Viallon Vivian, His Mathilde, Rinaldi Sabina, Breeur Marie, Gicquiau Audrey, Hemon Bertrand, Overvad Kim, Tjønneland Anne, Rostgaard-Hansen Agnetha Linn, Rothwell Joseph A, Lecuyer Lucie, Severi Gianluca, Kaaks Rudolf, Johnson Theron, Schulze Matthias B, Palli Domenico, Agnoli Claudia, Panico Salvatore, Tumino Rosario, Ricceri Fulvio, Verschuren W M Monique, Engelfriet Peter, Onland-Moret Charlotte, Vermeulen Roel, Nøst Therese Haugdahl, Urbarova Ilona, Zamora-Ros Raul, Rodriguez-Barranco Miguel, Amiano Pilar, Huerta José Maria, Ardanaz Eva, Melander Olle, Ottoson Filip, Vidman Linda, Rentoft Matilda, Schmidt Julie A, Travis Ruth C, Weiderpass Elisabete, Johansson Mattias, Dossus Laure, Jenab Mazda, Gunter Marc J, Lorenzo Bermejo Justo, Scherer Dominique, Salek Reza M, Keski-Rahkonen Pekka, Ferrari Pietro
Nutrition and Metabolism Branch, International Agency for Research on Cancer (IARC-WHO), 69008 Lyon, France.

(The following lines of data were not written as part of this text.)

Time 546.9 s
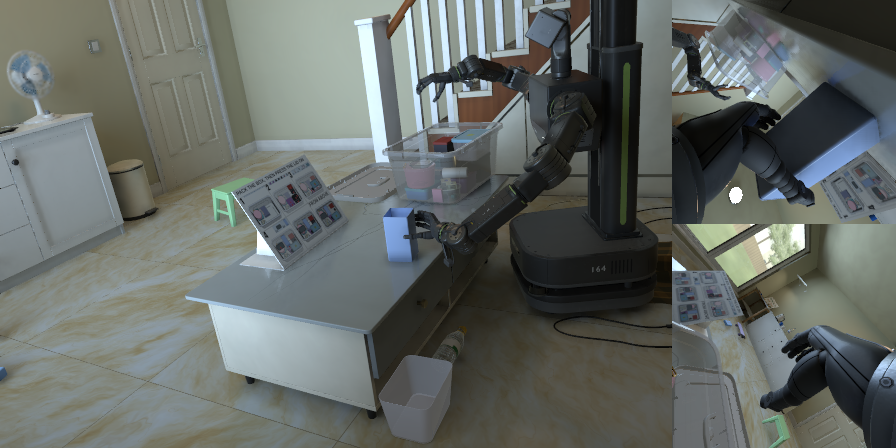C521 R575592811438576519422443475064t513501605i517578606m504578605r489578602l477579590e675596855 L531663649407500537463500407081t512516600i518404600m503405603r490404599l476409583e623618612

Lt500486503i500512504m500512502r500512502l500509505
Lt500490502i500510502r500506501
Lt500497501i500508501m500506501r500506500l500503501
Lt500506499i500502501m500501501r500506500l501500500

Department of Public Health, Aarhus University Bartholins Alle 2, DK-8000 Aarhus, Denmark.
Metabolites. 2021 Sep 17;11(9):631. doi: 10.3390/metabo11090631.
Pooling metabolomics data across studies is often desirable to increase the statistical power of the analysis. However, this can raise methodological challenges as several preanalytical and analytical factors could introduce differences in measured concentrations and variability between datasets. Specifically, different studies may use variable sample types (e.g., serum versus plasma) collected, treated, and stored according to different protocols, and assayed in different laboratories using different instruments. To address these issues, a new pipeline was developed to normalize and pool metabolomics data through a set of sequential steps: (i) exclusions of the least informative observations and metabolites and removal of outliers; imputation of missing data; (ii) identification of the main sources of variability through principal component partial R-square (PC-PR2) analysis; (iii) application of linear mixed models to remove unwanted variability, including samples' originating study and batch, and preserve biological variations while accounting for potential differences in the residual variances across studies. This pipeline was applied to targeted metabolomics data acquired using Biocrates AbsoluteIDQ kits in eight case-control studies nested within the European Prospective Investigation into Cancer and Nutrition (EPIC) cohort. Comprehensive examination of metabolomics measurements indicated that the pipeline improved the comparability of data across the studies. Our pipeline can be adapted to normalize other molecular data, including biomarkers as well as proteomics data, and could be used for pooling molecular datasets, for example in international consortia, to limit biases introduced by inter-study variability. This versatility of the pipeline makes our work of potential interest to molecular epidemiologists.
跨研究汇总代谢组学数据通常有助于提高分析的统计效力。然而,这可能会带来方法学上的挑战,因为一些分析前和分析因素可能会导致数据集之间测量浓度和变异性的差异。具体而言,不同的研究可能使用根据不同方案收集、处理和存储的不同样本类型(例如血清与血浆),并在不同实验室使用不同仪器进行检测。为了解决这些问题,开发了一种新的流程,通过一系列连续步骤对代谢组学数据进行标准化和汇总:(i) 排除信息量最少的观测值和代谢物,并去除异常值;对缺失数据进行插补;(ii) 通过主成分偏R平方(PC-PR2)分析确定变异性的主要来源;(iii) 应用线性混合模型去除不必要的变异性,包括样本的原始研究和批次,并在考虑各研究残差方差潜在差异的同时保留生物学变异。该流程应用于在欧洲癌症与营养前瞻性调查(EPIC)队列中的八项病例对照研究中使用Biocrates AbsoluteIDQ试剂盒获取的靶向代谢组学数据。对代谢组学测量的全面检查表明,该流程提高了各研究数据的可比性。我们的流程可适用于标准化其他分子数据,包括生物标志物以及蛋白质组学数据,并且可用于汇总分子数据集,例如在国际联盟中,以限制研究间变异性引入的偏差。该流程的这种通用性使我们的工作对分子流行病学家具有潜在的吸引力。